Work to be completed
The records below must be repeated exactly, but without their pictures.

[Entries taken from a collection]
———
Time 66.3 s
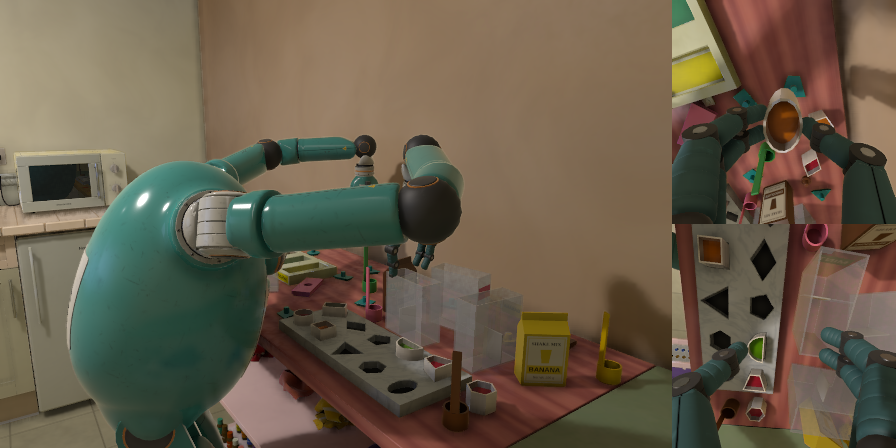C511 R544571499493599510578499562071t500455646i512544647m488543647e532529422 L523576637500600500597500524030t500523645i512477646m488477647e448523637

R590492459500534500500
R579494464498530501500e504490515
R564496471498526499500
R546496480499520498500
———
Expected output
Time 66.3 s
C511 R544571499493599510578499562071t500455646i512544647m488543647e532529422 L523576637500600500597500524030t500523645i512477646m488477647e448523637

R590492459500534500500
R579494464498530501500e504490515
R564496471498526499500
R546496480499520498500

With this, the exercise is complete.